Тем не менее, учитывая непростую политическую ситуацию, в которой пребывает сегодня РФ, Национальный Фронт — важнейшие союзники, декларирующие во многом выгодную нашему государству программу (и даже берущие у российских банков и инвесторов деньги) — от политического национализма до противодействия единой Европе и американской гегемонии, которая за последние два десятилетия стала приносить как-то многовато смерти и разрушений, а поведение американского политического истеблишмента с каждым днём выглядит всё более удивительно. На фоне беснующихся Псак и Обам, на фоне дрейфующих в сторону брежневского политбюро европейских бюрократов, Ле Пен и её партия — действительно луч света в царстве тьмы и отчаяния.

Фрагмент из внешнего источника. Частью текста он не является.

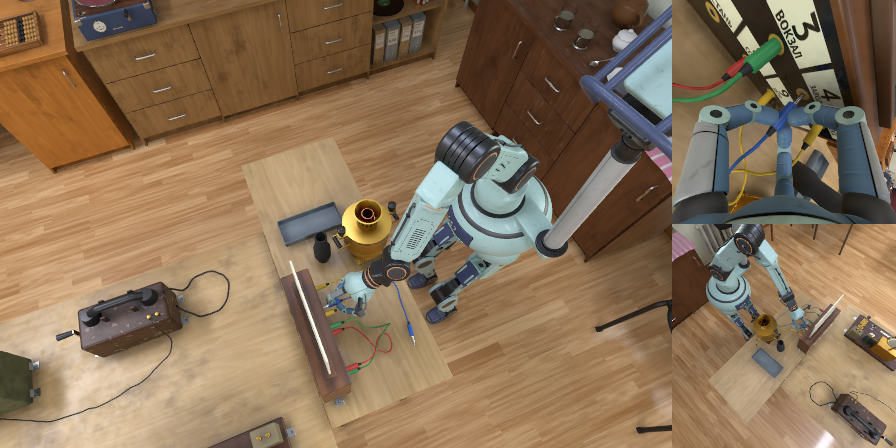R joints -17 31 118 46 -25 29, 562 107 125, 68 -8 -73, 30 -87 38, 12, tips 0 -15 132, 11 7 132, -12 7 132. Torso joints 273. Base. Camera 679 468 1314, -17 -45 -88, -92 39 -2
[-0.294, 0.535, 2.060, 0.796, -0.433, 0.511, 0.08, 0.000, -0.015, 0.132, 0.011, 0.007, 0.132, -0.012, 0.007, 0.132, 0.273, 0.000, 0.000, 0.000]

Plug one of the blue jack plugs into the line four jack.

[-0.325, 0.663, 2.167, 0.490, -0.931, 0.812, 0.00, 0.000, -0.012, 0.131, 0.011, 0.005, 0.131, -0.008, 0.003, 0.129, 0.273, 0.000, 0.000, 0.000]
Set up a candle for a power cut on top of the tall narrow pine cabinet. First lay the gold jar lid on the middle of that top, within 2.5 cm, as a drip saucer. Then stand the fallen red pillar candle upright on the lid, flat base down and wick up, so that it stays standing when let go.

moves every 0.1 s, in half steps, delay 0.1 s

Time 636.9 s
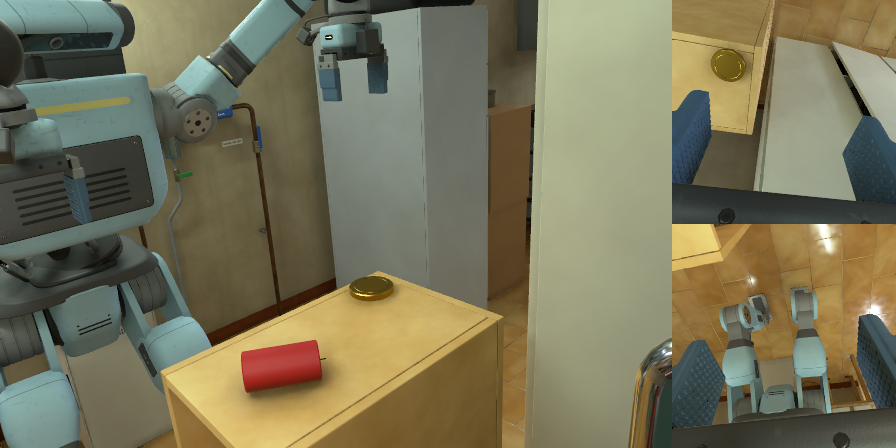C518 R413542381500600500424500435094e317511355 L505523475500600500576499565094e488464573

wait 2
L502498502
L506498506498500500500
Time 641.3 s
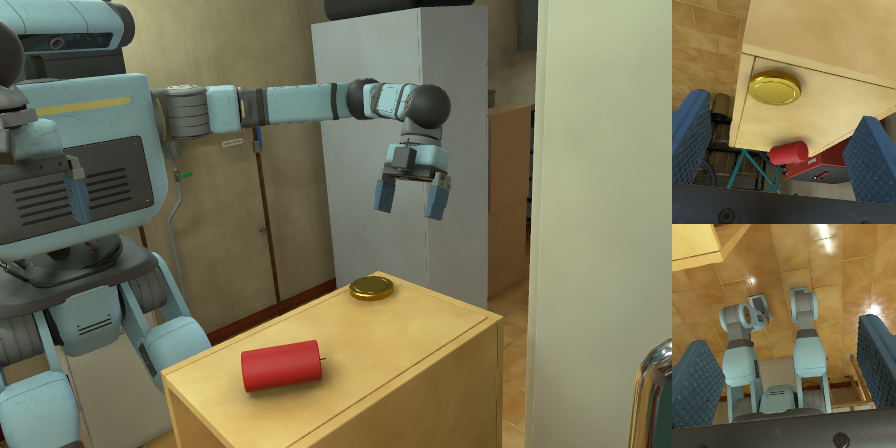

Тем более, что из современной РФ, вообще говоря, довольно странно критиковать хоть отдельные, хоть системные недостатки вообще любой французской партии, по той самой причине, что там эти партии существуют и есть нормальная республиканская политическая жизнь. Россия, конечно, не Катар, но съезд оппозиционной националистической партии, которая ещё и проводит своих кандидатов в местные муниципалитеты, выигрывает выборы в Европарламент, а её Почётный Президент однажды даже выходил во второй тур выборов, — всё это великолепие в нашей стране будет дай бог лет через десять, и поначалу в виде пусть не карго-культа, но абсолютно контролируемого процесса. В этом смысле на съезде Национального Фронта я, конечно, увидел другой мир: такой, где политические инициативы граждан способны воплощаться в жизнь с помощью пусть не самых чистых и благородных, но прозрачных и понятных политических же механизмов. И те, кто желает в этом участвовать, в полной мере получают такую возможность. Вряд ли я хотел ощущать себя одним из членов НФ, распевающим в зале Марсельезу. Но представить нечто подобное в политической жизни Российской Федерации весьма и весьма затруднительно. Чтобы члены какой-нибудь Справедливой России даже убедительно притворялись, что от души поют российский гимн — это должны поколения смениться.
А пока: что французу «Да, Франция!» — то русскому «Oui, la mort!»